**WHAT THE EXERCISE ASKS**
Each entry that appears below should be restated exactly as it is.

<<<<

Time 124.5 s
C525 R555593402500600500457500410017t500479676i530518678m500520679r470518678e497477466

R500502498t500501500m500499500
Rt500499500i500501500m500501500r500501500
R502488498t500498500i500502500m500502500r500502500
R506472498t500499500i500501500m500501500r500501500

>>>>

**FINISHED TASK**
Time 124.5 s
C525 R555593402500600500457500410017t500479676i530518678m500520679r470518678e497477466

R500502498t500501500m500499500
Rt500499500i500501500m500501500r500501500
R502488498t500498500i500502500m500502500r500502500
R506472498t500499500i500501500m500501500r500501500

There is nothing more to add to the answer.